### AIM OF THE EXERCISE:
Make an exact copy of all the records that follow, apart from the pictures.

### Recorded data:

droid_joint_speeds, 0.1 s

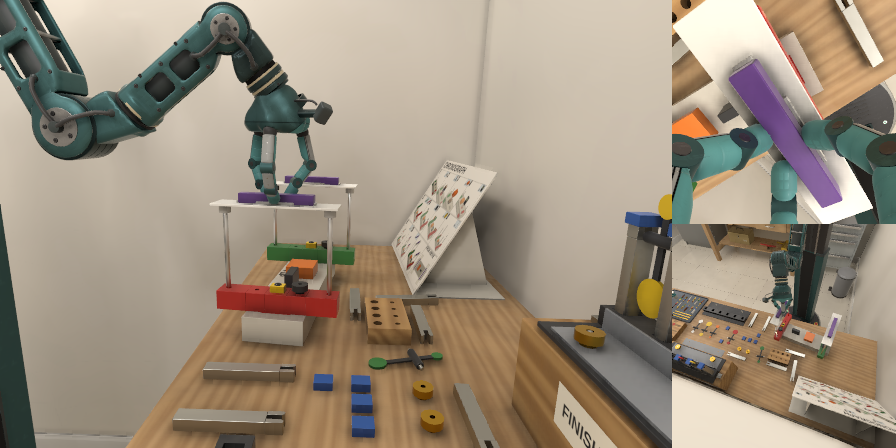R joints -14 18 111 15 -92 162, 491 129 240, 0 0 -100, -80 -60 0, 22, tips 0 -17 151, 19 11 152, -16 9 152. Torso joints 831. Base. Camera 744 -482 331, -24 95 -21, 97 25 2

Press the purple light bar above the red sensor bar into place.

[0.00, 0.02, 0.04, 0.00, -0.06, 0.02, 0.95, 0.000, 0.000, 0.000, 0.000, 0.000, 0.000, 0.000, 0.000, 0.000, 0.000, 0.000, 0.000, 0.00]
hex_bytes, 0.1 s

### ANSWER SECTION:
droid_joint_speeds, 0.1 s

R joints -14 18 111 15 -92 162, 491 129 240, 0 0 -100, -80 -60 0, 22, tips 0 -17 151, 19 11 152, -16 9 152. Torso joints 831. Base. Camera 744 -482 331, -24 95 -21, 97 25 2

Press the purple light bar above the red sensor bar into place.

[0.00, 0.02, 0.04, 0.00, -0.06, 0.02, 0.95, 0.000, 0.000, 0.000, 0.000, 0.000, 0.000, 0.000, 0.000, 0.000, 0.000, 0.000, 0.000, 0.00]
hex_bytes, 0.1 s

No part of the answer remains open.